Impressions of 160GB 5400-RPM Hitachi TravelStar: This is actually a notebook hard disk left over from an upgrade to my laptop. The connectors are the same as its bigger cousin, though. This will probably be upgraded at some point, as the 5400 RPM is just too slow and makes the computer feel a little sluggish. Still, I paid basically nothing for this, so the fact that it works at all makes it fine by me.
I used: LG GGC-H20L DVD writer and HD-DVD/Blu-ray reader
Recommendation: The same, or just a Blu-ray reader
Realistically, this is the main reason you’re building this machine: playing back high definition content.

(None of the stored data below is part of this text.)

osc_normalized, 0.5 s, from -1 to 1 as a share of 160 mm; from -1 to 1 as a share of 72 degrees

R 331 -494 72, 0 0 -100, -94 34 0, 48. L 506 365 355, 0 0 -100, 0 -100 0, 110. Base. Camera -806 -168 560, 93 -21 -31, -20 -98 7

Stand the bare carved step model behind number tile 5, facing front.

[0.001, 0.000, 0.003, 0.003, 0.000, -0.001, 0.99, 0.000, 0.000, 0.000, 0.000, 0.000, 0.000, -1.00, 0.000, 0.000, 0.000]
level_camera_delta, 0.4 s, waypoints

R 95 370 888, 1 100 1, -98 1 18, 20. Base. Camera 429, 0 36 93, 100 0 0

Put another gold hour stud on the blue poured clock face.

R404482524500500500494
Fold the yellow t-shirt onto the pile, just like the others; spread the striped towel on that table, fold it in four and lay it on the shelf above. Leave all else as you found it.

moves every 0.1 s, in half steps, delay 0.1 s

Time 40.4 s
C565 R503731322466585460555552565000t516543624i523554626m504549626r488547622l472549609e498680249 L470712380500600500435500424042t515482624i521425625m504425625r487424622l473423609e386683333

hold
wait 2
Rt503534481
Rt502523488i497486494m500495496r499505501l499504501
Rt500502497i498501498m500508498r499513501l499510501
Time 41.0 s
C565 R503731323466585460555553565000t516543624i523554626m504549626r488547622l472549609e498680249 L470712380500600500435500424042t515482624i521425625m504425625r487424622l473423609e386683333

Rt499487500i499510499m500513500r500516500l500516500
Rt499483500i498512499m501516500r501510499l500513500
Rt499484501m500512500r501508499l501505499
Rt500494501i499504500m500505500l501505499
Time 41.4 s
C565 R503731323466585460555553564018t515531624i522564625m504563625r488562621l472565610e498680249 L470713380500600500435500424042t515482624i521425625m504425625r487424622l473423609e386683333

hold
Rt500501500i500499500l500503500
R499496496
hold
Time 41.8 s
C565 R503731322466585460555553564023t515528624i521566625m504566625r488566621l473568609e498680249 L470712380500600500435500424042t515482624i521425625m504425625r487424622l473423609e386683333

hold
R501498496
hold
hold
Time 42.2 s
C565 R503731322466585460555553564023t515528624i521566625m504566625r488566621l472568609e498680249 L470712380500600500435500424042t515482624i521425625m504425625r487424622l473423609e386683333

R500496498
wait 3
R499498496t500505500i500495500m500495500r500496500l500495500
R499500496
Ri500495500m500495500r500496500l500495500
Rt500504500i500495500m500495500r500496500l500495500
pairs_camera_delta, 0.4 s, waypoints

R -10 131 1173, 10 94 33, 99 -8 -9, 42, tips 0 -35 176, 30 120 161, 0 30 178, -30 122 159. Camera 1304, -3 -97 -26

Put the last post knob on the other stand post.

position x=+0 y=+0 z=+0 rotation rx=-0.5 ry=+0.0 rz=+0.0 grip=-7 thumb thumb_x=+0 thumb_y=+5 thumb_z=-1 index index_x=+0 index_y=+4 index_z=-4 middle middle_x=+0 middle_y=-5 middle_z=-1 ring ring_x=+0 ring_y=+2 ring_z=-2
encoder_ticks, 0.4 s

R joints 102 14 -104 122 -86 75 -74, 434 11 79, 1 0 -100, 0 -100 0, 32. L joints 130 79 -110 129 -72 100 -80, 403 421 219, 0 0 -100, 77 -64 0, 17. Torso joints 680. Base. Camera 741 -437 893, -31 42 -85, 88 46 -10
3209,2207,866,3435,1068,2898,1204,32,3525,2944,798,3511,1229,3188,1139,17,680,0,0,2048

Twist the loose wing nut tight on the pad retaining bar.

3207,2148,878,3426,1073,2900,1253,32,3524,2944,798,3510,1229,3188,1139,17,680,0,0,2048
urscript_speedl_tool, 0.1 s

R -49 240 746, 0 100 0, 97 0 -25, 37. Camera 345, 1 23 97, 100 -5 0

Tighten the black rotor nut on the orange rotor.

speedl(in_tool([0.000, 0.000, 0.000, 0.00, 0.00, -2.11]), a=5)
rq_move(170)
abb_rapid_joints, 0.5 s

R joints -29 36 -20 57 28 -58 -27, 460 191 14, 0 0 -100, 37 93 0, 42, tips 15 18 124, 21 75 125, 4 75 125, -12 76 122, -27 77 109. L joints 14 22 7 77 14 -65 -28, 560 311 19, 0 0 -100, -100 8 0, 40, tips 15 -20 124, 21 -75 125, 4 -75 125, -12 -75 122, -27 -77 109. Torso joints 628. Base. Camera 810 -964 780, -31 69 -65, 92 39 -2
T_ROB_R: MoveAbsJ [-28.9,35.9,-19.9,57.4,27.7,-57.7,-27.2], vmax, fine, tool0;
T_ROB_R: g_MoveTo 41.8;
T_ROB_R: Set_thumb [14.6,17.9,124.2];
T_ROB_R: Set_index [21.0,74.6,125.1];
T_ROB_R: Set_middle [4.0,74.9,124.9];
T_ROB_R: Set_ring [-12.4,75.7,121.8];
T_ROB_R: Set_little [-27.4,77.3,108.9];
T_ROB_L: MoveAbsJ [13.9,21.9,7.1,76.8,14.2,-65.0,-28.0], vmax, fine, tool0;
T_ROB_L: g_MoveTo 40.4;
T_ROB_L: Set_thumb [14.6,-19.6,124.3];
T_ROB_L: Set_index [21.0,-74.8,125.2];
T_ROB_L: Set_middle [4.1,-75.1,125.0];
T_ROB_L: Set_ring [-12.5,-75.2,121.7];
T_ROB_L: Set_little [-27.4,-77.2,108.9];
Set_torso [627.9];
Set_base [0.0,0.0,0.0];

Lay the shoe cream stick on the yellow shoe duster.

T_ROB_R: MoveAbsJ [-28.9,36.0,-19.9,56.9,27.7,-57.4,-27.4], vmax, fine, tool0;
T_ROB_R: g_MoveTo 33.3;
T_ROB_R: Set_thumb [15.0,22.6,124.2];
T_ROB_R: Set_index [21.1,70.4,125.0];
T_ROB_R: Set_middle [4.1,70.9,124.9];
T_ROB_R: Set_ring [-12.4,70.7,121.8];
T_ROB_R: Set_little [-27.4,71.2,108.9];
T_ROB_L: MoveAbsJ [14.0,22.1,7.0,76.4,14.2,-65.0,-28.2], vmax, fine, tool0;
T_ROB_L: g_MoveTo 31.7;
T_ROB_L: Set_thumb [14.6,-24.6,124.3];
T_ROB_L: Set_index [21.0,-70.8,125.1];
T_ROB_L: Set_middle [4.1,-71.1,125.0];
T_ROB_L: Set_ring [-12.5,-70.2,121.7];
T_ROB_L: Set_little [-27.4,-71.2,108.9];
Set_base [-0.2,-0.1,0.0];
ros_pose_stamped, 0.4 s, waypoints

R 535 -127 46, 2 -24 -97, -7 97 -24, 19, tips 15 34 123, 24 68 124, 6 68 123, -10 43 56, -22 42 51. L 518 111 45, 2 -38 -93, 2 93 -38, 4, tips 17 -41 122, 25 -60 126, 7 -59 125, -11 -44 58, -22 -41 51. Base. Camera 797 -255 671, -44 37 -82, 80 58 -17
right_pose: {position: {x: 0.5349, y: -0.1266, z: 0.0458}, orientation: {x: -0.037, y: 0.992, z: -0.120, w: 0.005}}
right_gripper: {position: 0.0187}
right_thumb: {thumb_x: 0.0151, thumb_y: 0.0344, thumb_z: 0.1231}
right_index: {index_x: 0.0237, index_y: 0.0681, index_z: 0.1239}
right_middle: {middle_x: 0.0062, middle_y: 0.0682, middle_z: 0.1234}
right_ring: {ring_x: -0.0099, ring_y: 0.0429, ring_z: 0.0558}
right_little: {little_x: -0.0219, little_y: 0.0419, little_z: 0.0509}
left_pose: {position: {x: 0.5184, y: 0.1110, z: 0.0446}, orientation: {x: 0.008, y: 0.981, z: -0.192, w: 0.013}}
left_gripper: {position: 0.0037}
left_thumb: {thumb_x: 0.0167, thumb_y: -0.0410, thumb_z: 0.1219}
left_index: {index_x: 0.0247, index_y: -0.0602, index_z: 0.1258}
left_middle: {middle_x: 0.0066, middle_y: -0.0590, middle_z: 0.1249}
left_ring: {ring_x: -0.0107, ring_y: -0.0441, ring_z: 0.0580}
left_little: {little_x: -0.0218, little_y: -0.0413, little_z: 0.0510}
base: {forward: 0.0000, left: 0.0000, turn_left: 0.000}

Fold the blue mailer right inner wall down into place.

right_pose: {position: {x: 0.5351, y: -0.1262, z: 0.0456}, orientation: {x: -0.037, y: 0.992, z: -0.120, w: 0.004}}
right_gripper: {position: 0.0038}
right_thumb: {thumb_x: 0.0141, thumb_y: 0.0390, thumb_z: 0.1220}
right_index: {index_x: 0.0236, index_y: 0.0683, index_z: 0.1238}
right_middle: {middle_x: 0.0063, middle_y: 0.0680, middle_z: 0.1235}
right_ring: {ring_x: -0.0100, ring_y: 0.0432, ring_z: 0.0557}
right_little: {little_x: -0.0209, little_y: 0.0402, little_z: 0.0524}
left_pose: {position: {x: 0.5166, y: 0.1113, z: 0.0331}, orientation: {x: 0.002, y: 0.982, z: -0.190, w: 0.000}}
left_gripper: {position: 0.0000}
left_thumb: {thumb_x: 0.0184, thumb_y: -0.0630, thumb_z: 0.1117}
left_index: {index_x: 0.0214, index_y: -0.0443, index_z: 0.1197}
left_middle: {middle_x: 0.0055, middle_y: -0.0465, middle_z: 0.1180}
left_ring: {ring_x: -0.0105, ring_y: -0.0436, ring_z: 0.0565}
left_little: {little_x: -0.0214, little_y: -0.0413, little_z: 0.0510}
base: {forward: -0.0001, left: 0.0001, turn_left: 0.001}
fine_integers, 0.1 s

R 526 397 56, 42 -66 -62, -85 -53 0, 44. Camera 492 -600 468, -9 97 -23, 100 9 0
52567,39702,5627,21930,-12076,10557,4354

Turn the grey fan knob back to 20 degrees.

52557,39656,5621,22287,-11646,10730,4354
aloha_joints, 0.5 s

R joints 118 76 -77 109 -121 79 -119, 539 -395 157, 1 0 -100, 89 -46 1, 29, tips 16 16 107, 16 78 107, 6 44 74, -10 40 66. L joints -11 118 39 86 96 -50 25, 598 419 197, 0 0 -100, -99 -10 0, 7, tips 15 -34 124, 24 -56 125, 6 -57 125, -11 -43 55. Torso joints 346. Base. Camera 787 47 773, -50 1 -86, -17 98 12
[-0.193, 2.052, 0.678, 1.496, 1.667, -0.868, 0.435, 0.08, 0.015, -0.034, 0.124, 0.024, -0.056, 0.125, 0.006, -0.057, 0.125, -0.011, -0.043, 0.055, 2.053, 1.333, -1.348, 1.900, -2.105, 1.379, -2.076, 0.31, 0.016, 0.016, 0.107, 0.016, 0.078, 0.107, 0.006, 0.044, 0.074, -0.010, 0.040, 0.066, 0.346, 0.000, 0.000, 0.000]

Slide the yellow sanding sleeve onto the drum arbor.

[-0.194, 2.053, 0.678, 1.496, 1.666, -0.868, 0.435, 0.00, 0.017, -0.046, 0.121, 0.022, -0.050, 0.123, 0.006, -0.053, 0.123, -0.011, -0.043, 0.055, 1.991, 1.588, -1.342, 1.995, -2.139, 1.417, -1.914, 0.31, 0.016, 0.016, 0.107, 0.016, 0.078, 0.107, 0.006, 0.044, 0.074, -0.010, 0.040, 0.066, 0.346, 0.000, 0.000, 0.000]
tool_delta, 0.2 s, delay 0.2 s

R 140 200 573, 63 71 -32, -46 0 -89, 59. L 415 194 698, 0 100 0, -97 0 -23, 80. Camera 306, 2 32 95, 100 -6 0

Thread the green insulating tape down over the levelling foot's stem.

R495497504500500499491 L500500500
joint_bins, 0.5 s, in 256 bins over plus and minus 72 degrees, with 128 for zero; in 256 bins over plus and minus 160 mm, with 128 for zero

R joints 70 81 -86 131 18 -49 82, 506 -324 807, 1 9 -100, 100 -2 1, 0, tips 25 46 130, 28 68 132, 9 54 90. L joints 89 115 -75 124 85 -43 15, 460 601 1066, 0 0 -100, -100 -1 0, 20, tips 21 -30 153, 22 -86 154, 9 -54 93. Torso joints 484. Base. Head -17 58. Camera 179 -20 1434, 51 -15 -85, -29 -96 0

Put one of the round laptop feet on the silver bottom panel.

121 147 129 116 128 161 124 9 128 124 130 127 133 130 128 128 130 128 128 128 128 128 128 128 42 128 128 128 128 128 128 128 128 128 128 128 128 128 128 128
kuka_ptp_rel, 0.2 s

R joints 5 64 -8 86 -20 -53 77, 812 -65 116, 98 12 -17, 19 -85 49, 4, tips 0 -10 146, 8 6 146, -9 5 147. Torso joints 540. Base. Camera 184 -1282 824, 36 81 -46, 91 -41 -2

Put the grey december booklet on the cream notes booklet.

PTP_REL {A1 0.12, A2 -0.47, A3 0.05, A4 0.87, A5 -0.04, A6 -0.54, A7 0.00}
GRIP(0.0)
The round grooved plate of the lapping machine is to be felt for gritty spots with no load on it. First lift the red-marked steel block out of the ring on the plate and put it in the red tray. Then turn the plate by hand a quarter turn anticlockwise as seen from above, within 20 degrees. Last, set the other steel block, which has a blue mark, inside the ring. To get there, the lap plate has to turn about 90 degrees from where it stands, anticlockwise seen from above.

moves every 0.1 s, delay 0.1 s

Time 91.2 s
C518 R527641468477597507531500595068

Blu-ray writers are still expensive, but the readers have come down a lot and can be had for fairly reasonable prices, so it’s going to come down to whether or not you want to support the dead format or not. For what it’s worth, HD-DVD offers the same quality as Blu-ray, but due to fire sale prices you can obtain HD-DVDs for the price of regular DVDs. Oftentimes, you can even get them cheaper.
I have a hard time recommending any given brand for a solo Blu-ray reader, since you really just want the thing to work. Whether or not you want DVD writing capability with it is going to be up to you, too. I haven’t found a use for it, but you may want it for backing up programs.
It’s important to note that none of these is going to produce any better video quality than any other. This may seem like a “well, duh” for some of you, but it bears mentioning: all these are doing is pulling the raw data off the disc itself; it’s the video hardware that’s producing the picture and thus it’s the video hardware that has the biggest impact on the picture quality.
Impressions of the LG GGC-H20L: It works fine. It’s had one or two hiccups, but I suspect those have more to do with the pack-in software – PowerDVD 7 – than with the drive itself. It had some trouble the first time I tried to play “TMNT,” and it had an odd hiccup in the middle of “The Shining.” Both of these were HD-DVDs. Other than that, though, it’s been fine. For what it’s worth, this drive is really only about $20 more than a basic Blu-ray drive at the time of this writing, so the potential savings since Blu-ray prices are still sky high may make it worthwhile.
CONCLUSION: PART II
As you can see, there’s a lot of little information to give you about what to buy. I’ve covered the internals of the HTPC in this section so you can get a feel for what you’ll be building and I hope I’ve made it pretty simple for you. The basic rundown is this:
• An AMD Athlon X2 processor
• A motherboard based on the 780G chipset, preferably Asus, Gigabyte, or MSI
• 2GB (2x1GB sticks) of DDR2, preferably Corsair, Crucial, or Kingston
• A hard disk from a reputable vendor
• A blu-ray or HD-DVD/blu-ray optical drive
Since we’ve run so long today already, in the next part I’ll cover the case along with some useful information on the optional purchases you can make to increase the flexibility of your new HTPC.
P.S. “TMNT” is awesome and I will smite anyone who disagrees.